It is tempting to think the Cantor set "is" the endpoints, the points $0, 1/3, 2/3, 1, 1/9, 2/9, 7/9, 8/9, \ldots$ that mark the construction stages. These endpoints form a countable subset of $C$ . But $C$ itself is uncountable: most of its points are not endpoints, but interior limit points of the infinite nesting. The number $1/4 = 0.\overline{02}_3$ is in $C$ and never appears as an endpoint at any finite stage. Confusing the set of endpoints with the Cantor set is the single most common source of "the Cantor set is countable" errors in student work.

What you now know

You can construct the Cantor set, prove it has Lebesgue measure zero, prove it is uncountable, and list its core topological properties. More broadly, you understand that "small in measure" and "small in cardinality" are independent notions, the Cantor set is the canonical example. The next section finally builds the Lebesgue integral on top of this measure theory, the modern replacement for the Riemann integral.

Mark section complete →

References

Garrity, T. (2002). All the Mathematics You Missed: But Need to Know for Graduate School. Cambridge University Press, ch. 12.

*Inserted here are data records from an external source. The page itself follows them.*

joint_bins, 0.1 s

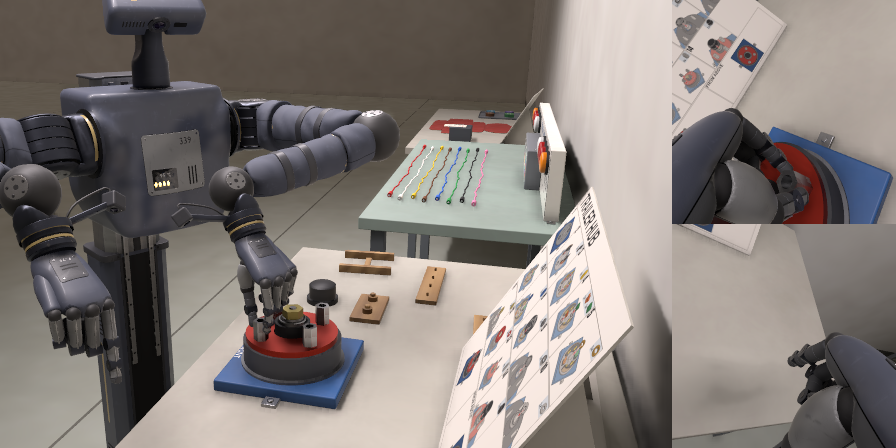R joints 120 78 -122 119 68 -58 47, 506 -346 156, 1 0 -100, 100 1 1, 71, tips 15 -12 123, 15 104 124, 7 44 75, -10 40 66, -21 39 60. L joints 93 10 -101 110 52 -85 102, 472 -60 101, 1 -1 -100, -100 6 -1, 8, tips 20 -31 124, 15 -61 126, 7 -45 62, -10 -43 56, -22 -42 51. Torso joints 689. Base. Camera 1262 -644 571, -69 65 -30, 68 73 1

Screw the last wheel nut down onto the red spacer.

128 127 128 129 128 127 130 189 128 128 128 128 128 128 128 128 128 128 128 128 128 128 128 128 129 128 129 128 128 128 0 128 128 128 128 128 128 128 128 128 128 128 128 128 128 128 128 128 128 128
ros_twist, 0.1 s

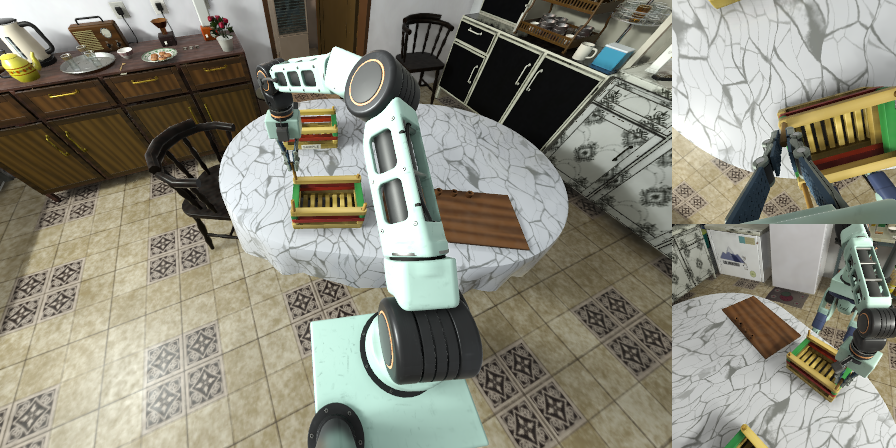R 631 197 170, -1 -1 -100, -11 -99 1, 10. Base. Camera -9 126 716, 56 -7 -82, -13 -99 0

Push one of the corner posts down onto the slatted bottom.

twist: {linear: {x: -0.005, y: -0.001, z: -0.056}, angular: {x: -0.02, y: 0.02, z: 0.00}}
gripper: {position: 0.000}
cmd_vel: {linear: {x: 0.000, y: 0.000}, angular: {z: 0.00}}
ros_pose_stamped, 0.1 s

Royden, H. L., Fitzpatrick, P. M. (2010). Real Analysis (4th ed.). Pearson, ch. 2.

Folland, G. B. (1999). Real Analysis: Modern Techniques and Their Applications (2nd ed.). Wiley, ch. 1.

Falconer, K. (2014). Fractal Geometry: Mathematical Foundations and Applications (3rd ed.). Wiley, ch. 2.

Stein, E. M., Shakarchi, R. (2005). Real Analysis. Princeton UP, ch. 1.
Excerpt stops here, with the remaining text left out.